Claude Fable 5 passe actuellement pour l’un des modèles de langage les plus performants disponibles publiquement – mais il est aussi cher et réagit aux prompts autrement que les modèles plus anciens. Le YouTubeur Nate Herk a dépouillé la documentation officielle d’Anthropic sur le prompting de Fable 5 et l’a ramenée à six habitudes pratiques. Nous les avons traduites en français pour vous, recoupées avec les exemples d’origine de la documentation et complétées par des remarques de terrain honnêtes – sans hype autour de l’IA.
L’essentiel en bref
- Six règles de prompting font la différence entre des tâtonnements coûteux et un travail efficace avec Fable 5.
- Le contexte l’emporte sur les ordres : dites au modèle le pourquoi, pas seulement le quoi.
- Choisir sciemment le niveau d’effort – toute tâche n’a pas besoin du modèle le plus cher réglé au maximum.
- Faire vérifier : faites-vous démontrer les résultats au lieu de leur faire aveuglément confiance.
- Moins, c’est plus : avec un modèle aussi intelligent, des instructions courtes et claires pilotent souvent mieux que des règlements longs de plusieurs pages.
Pourquoi le prompting fonctionne différemment avec Fable 5
Fable 5 suit mieux les instructions courtes et claires que les modèles précédents – simplement parce qu’il raisonne mieux. Il « comprend » souvent votre intention avant même que vous ayez détaillé chaque point. Les six règles en découlent directement : elles ne sont pas une fin en soi, elles exploitent cette force de façon ciblée.
Une remarque honnête d’emblée : Fable 5 n’est pas un modèle bon marché. Il coûte environ 10 dollars US par million de tokens d’entrée et 50 dollars US par million de tokens de sortie – soit exactement le double d’Opus 4.8 (5 et 25 dollars US). Pour la plupart des tâches de routine, vous n’en avez pas besoin. Tout l’art consiste à ne l’employer que là où cela vaut vraiment la peine.

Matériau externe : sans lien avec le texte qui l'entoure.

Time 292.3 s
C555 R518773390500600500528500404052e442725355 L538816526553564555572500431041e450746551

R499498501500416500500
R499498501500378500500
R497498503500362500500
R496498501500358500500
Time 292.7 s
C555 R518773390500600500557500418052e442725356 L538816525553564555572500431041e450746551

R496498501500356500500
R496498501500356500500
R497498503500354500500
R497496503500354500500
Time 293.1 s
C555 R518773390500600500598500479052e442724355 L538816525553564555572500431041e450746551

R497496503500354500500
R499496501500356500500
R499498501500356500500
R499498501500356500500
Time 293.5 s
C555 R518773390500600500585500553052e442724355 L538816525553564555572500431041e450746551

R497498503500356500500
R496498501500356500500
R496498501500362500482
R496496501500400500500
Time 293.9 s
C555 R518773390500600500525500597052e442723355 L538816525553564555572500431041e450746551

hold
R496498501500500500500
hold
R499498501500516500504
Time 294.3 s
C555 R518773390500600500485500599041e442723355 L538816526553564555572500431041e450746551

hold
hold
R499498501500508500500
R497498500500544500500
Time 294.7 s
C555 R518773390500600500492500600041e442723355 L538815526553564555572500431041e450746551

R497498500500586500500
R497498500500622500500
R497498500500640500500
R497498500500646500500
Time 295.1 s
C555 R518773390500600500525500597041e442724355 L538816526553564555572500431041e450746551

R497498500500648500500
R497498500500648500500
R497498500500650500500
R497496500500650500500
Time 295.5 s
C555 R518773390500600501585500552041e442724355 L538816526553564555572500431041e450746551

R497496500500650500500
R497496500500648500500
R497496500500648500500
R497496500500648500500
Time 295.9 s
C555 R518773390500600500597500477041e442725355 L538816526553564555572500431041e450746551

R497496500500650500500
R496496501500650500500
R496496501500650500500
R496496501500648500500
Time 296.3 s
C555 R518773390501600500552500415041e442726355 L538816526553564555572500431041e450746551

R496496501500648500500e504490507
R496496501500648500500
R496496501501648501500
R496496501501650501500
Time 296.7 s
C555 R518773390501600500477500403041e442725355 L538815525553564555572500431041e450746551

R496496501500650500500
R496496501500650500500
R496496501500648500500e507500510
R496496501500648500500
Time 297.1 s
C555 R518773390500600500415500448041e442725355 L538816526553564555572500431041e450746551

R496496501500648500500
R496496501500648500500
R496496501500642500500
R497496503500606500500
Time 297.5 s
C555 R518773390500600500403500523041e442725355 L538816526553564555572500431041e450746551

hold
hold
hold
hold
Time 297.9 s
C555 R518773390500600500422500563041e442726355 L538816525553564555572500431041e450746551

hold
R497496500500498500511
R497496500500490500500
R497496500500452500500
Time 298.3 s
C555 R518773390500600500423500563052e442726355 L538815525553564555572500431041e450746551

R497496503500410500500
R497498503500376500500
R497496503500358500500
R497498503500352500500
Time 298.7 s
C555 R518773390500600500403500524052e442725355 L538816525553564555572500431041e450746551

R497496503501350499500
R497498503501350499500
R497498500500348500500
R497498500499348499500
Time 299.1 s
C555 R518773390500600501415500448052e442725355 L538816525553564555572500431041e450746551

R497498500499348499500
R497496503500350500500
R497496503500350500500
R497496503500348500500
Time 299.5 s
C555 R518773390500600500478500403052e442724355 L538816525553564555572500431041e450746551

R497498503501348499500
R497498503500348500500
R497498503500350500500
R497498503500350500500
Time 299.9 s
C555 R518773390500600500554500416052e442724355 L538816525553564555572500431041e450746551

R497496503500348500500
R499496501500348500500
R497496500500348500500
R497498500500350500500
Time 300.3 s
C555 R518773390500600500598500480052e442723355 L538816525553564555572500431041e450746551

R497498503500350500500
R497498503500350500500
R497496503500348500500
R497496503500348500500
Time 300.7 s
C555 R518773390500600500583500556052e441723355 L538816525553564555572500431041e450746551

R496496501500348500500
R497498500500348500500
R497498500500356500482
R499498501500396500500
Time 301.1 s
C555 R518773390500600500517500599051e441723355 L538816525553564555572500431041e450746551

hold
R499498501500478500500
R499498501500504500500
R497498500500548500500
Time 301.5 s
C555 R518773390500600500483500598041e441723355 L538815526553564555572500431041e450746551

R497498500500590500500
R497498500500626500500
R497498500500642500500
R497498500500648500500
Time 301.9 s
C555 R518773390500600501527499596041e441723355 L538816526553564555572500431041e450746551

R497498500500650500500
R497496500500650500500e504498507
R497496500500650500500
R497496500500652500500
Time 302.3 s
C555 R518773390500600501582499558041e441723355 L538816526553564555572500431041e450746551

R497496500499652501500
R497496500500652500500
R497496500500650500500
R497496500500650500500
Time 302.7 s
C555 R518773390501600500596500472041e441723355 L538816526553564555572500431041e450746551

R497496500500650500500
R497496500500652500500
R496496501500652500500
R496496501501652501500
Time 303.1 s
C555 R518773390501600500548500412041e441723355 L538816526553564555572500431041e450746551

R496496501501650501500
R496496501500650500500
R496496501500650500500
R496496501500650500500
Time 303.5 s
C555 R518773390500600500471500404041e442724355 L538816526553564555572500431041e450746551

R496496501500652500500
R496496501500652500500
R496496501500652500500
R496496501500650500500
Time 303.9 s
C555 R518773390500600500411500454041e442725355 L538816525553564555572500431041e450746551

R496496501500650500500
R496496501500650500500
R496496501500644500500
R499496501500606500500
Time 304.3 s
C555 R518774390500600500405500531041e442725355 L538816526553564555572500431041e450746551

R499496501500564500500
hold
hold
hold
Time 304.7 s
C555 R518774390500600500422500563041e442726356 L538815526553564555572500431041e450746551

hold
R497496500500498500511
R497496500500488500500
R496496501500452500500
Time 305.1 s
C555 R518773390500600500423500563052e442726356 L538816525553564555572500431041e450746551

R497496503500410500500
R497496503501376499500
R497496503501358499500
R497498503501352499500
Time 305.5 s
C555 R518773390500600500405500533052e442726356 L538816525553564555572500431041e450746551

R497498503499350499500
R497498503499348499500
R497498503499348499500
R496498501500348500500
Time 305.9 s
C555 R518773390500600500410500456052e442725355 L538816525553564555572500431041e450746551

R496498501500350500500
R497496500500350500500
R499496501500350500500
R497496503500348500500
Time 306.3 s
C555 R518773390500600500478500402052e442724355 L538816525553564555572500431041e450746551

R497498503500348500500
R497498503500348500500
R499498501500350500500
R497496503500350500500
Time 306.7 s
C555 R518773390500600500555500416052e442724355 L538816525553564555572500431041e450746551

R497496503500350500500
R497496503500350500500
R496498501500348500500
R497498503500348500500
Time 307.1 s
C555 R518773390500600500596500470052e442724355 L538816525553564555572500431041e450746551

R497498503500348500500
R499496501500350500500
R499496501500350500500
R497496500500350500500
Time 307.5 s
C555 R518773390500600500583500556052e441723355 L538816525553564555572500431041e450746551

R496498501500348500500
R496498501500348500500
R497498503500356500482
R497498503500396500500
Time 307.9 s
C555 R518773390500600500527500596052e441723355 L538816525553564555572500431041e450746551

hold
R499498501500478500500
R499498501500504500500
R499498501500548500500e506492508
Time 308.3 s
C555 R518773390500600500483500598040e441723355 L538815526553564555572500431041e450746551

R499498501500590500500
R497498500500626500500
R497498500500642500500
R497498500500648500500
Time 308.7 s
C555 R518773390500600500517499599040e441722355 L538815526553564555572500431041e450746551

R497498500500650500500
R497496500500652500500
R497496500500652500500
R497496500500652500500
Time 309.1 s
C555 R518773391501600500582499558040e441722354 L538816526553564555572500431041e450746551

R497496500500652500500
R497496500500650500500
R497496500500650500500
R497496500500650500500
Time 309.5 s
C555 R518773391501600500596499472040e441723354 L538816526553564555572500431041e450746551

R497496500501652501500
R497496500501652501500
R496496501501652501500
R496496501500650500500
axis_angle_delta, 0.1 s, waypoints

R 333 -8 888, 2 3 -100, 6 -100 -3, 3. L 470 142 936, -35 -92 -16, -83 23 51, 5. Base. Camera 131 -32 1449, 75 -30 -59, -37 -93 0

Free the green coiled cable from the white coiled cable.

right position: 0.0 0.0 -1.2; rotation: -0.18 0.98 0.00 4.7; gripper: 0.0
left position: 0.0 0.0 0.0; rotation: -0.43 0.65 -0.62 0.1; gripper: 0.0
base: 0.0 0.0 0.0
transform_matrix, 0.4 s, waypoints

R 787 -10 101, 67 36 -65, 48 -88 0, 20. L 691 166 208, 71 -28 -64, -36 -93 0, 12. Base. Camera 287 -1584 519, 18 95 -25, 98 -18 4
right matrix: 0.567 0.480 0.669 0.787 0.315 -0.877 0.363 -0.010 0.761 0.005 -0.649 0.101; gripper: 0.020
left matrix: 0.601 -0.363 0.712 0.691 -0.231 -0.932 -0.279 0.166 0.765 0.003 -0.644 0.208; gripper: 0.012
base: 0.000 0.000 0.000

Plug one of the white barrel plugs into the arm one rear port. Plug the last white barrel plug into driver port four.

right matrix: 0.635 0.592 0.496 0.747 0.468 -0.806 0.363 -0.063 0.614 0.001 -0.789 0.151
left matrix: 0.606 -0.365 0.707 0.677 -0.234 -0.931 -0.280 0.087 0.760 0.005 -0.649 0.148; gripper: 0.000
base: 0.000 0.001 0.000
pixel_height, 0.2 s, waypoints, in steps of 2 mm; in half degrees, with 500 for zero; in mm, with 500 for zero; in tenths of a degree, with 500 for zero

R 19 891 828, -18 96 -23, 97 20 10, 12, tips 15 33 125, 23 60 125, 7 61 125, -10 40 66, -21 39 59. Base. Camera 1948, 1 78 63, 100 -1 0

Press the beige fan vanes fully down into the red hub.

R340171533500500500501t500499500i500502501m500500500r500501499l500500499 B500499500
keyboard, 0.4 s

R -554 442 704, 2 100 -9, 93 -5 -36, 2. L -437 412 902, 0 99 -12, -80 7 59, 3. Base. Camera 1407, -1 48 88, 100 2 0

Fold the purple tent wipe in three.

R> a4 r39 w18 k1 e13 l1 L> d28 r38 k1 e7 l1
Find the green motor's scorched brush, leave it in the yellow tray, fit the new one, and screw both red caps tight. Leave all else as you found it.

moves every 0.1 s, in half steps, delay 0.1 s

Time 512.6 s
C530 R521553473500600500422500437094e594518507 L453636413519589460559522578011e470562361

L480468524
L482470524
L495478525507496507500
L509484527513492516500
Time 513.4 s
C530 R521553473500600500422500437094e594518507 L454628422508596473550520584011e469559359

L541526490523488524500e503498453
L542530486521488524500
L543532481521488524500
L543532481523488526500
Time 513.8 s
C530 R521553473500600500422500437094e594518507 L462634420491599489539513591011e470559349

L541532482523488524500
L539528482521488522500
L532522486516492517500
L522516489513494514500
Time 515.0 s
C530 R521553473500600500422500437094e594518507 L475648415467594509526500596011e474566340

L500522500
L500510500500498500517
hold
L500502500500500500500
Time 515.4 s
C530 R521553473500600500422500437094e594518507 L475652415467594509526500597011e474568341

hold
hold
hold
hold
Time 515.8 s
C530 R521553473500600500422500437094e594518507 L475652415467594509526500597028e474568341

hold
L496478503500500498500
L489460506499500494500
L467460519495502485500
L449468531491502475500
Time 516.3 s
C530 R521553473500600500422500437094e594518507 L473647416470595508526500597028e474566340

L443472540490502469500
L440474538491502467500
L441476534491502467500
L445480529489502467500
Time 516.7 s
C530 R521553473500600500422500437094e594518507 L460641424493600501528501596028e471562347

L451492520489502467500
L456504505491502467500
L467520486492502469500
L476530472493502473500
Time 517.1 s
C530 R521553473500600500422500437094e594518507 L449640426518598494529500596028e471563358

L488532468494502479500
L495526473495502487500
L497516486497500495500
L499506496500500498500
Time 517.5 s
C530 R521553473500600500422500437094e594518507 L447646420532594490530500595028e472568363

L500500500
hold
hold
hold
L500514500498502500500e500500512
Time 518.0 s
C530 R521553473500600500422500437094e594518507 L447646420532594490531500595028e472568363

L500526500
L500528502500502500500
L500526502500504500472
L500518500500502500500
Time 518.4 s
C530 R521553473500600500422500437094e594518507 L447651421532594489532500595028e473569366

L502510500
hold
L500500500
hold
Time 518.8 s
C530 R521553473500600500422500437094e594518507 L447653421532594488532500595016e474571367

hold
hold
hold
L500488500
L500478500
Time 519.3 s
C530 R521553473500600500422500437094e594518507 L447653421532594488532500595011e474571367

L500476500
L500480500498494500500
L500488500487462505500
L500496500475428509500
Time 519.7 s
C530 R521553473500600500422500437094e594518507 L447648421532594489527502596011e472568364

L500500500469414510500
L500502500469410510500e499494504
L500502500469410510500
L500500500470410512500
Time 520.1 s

Règle 1 : donnez au modèle le « pourquoi »
Anthropic est clair : Fable 5 livre de meilleurs résultats quand il connaît votre intention. Le contexte relie la tâche aux bonnes informations – au lieu de laisser le modèle deviner l’intention lui-même. La documentation propose même, en substance, une formule fixe : « Je travaille sur [la tâche plus large] pour [qui]. Il faut [ce que le résultat rend possible]. Dans ce contexte : [la demande]. »
- Au lieu de : « Écris-moi un courriel à un client au sujet du retard. »
- Mieux : « Je travaille sur le projet plus large suivant, voici le client et voilà sa demande. Avec ce contexte, peux-tu me rédiger un courriel au sujet du retard ? »
Vaut pour : tous les modèles. Qui travaille de toute façon avec des fichiers de contexte ou un système de connaissances bien structuré donne aussi au modèle la possibilité d’aller chercher précisément les bonnes informations.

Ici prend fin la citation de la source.